Sorry about making this much more complicated than it should have been!
Edit: updated the gist example with how this can be implemented (requires PR #2733 branch)
I think we do need the change I made to the tracked fields so that tracers and auxiliary fields can be tracked properly although I don't like the (field_name=nothing, )
setup as I currently have it. Would it be okay for me to change it to a tuple of either model field names, or computed fields, e.g. (:A, :u, speed)
where speed = Field(√(u*u + v*v + w*w))
? And should I make a new PR with this change in it?
No worries @jagoosw ! This is a neat application!
It seems maybe that the function get_mask
(or nearest_cell_center
? If user facing we should come up with a good name) may nevertheless be a crucial part of any implementation, right?
I suspect we still may want some source code features to support this application, but we may not need to add a new routine to modify the tendencies?
Thanks!
It seems maybe that the function
get_mask
(ornearest_cell_center
? If user facing we should come up with a good name) may nevertheless be a crucial part of any implementation, right?
I suspect we still may want some source code features to support this application, but we may not need to add a new routine to modify the tendencies?
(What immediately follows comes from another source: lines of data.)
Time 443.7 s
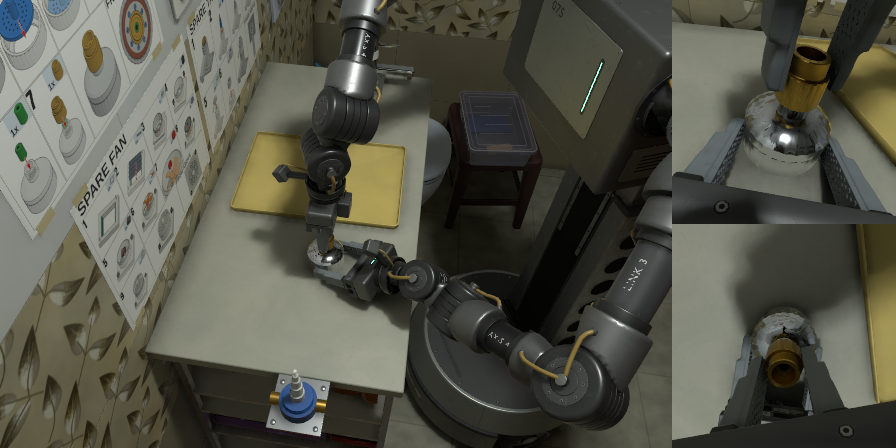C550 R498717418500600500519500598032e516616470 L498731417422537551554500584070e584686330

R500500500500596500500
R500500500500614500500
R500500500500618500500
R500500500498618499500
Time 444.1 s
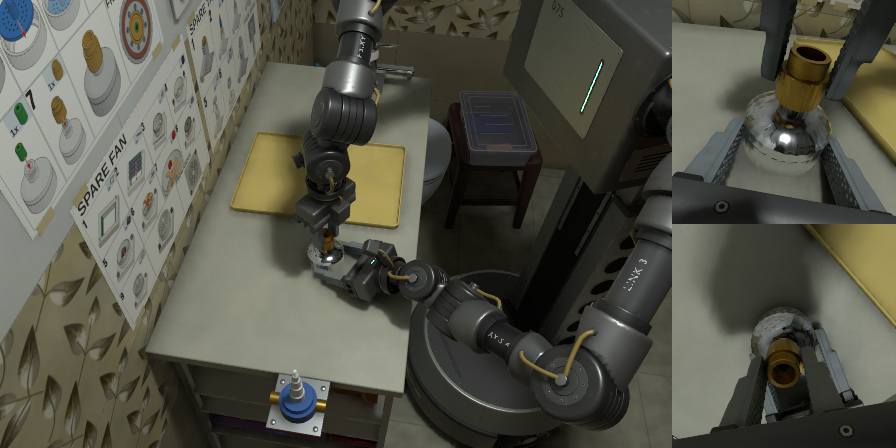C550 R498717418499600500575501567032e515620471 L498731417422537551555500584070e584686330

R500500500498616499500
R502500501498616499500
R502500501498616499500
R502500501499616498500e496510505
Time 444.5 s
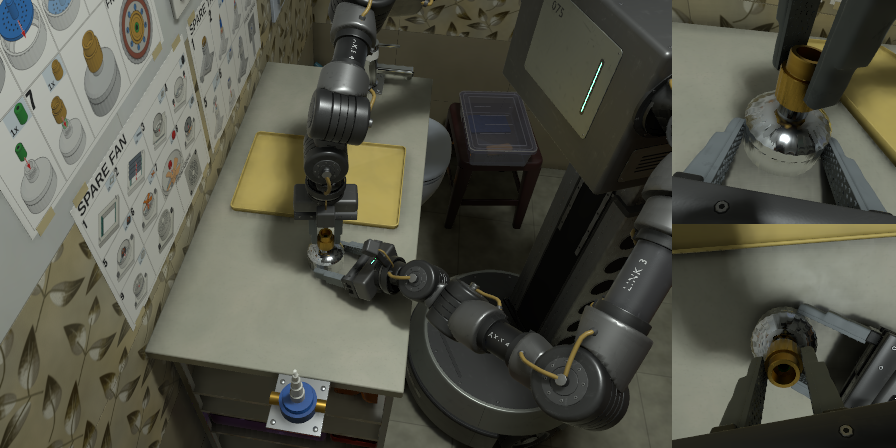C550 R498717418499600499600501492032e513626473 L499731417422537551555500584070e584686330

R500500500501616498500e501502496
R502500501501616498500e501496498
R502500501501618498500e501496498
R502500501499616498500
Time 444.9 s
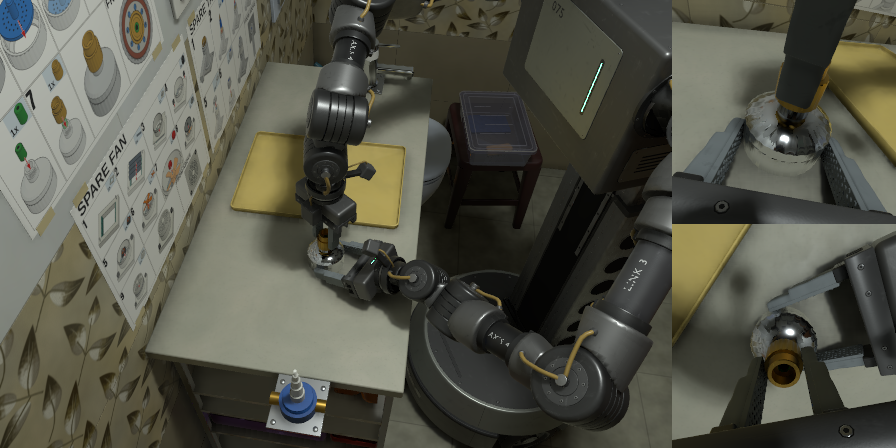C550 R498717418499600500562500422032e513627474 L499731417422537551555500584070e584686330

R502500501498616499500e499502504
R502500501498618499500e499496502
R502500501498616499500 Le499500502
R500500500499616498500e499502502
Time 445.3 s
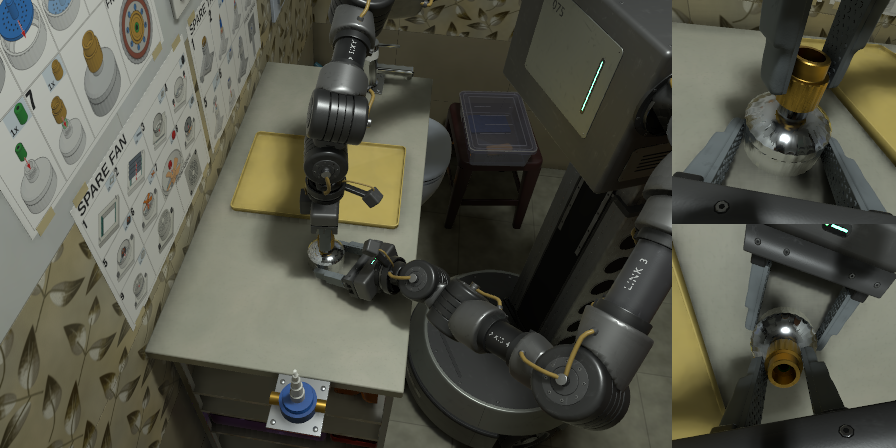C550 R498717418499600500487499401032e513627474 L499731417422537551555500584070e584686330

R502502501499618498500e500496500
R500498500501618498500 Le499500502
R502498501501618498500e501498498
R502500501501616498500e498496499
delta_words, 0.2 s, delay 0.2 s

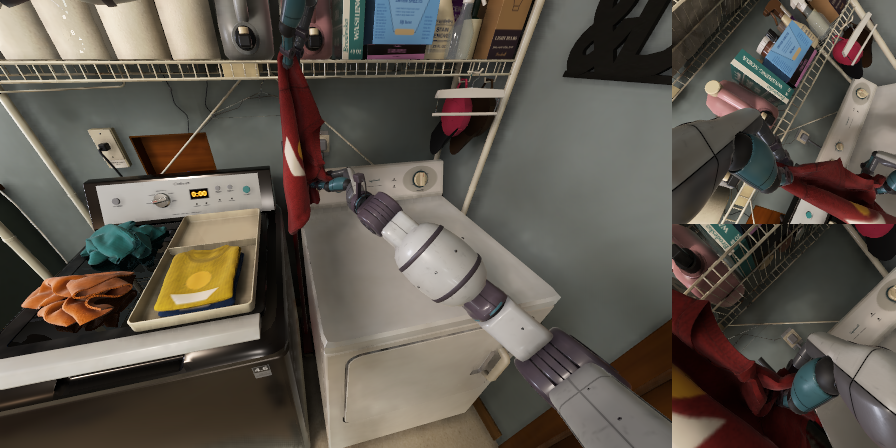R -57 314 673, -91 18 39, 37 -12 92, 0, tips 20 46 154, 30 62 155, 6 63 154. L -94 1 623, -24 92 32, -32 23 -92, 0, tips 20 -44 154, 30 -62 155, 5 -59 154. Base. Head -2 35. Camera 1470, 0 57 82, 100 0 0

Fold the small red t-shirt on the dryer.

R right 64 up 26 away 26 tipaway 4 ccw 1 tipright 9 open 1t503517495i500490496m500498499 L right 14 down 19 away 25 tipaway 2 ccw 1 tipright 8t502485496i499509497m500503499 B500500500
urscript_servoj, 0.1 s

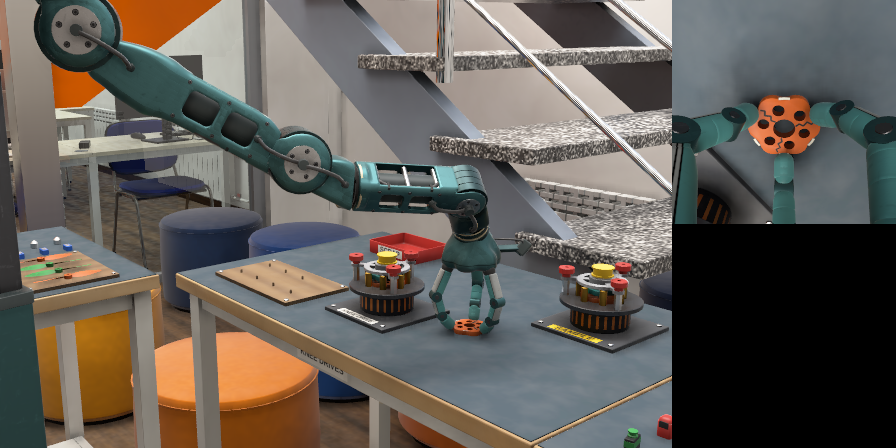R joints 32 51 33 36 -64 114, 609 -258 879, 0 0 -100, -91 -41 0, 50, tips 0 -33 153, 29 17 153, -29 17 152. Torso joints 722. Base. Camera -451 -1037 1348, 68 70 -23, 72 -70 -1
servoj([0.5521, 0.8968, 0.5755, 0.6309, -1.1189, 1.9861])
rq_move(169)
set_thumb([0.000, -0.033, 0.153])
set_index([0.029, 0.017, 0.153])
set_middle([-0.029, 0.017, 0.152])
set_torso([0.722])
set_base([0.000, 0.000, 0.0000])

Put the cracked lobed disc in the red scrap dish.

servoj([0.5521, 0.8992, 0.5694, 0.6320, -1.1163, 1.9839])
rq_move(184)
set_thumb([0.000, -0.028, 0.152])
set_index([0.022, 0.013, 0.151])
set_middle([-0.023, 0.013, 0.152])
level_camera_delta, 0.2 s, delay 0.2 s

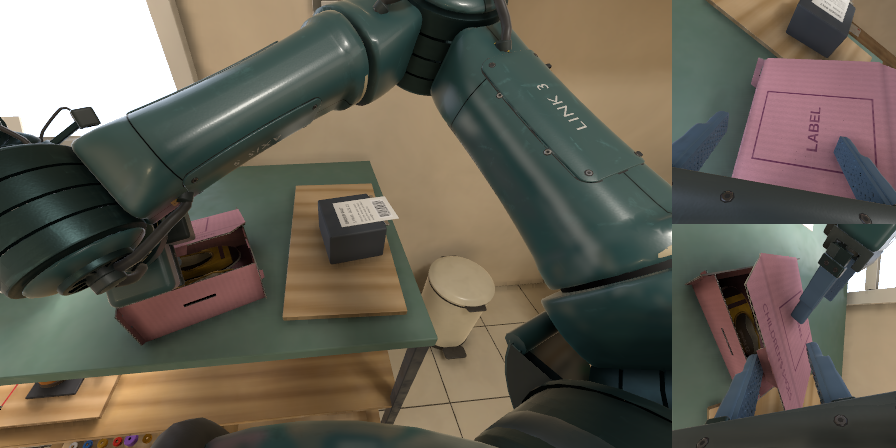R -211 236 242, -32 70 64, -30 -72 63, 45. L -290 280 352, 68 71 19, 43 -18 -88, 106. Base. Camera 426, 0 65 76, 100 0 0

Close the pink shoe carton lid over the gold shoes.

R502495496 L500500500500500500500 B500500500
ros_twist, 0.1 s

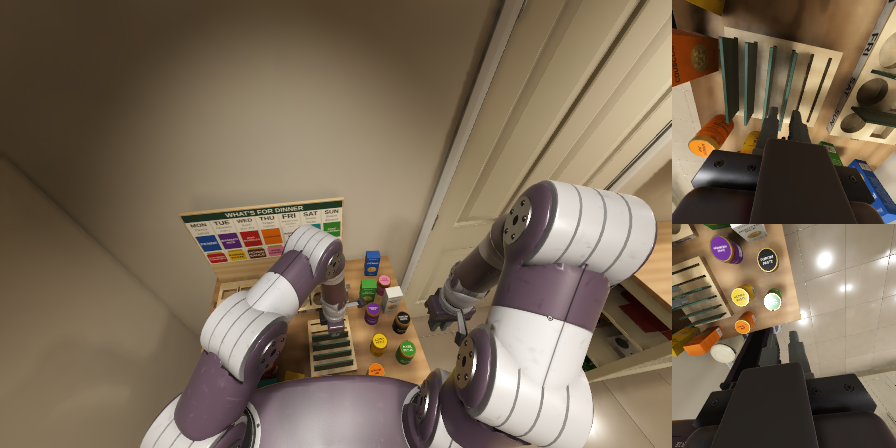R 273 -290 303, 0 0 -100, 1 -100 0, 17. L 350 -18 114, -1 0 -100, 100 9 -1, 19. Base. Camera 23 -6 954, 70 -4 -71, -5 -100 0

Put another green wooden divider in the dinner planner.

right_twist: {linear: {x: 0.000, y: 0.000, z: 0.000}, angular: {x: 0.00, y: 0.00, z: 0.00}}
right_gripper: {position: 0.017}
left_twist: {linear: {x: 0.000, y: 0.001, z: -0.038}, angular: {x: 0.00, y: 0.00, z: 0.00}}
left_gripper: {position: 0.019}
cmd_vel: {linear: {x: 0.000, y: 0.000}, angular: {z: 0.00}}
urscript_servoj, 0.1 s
I suppose it might be useful to provide some functions like that to make it easier to implement. Possibly also the kernel function I put in the example gist and a wrapper like force_nearest(particle_properties, tendency_field, particles, grid)
so there's an easy interface for people to add it to their particle dynamics function?
Can we start by refactoring this PR to implement this functionality in an example script? It could perhaps go in validation/biogeochemistry
.
Once we have that cleaned up, we might be able to see what parts of it belong in the source code versus left to users?
Sure, I'll sort that out later
Sorry this took so long, I've put the example together and moved some functions to a different file in the source code. Do you think these are the appropriate functions to keep since they can fairly generally be used to make an infinitesimal Lagrangian particle change the tracers?
There is a small issue with how I've done it that you still need to externally define the forcing functions, auxiliary tendency fields, and reset the tendency field to zero in the particle dynamic function. This will be solved with the #2772 though.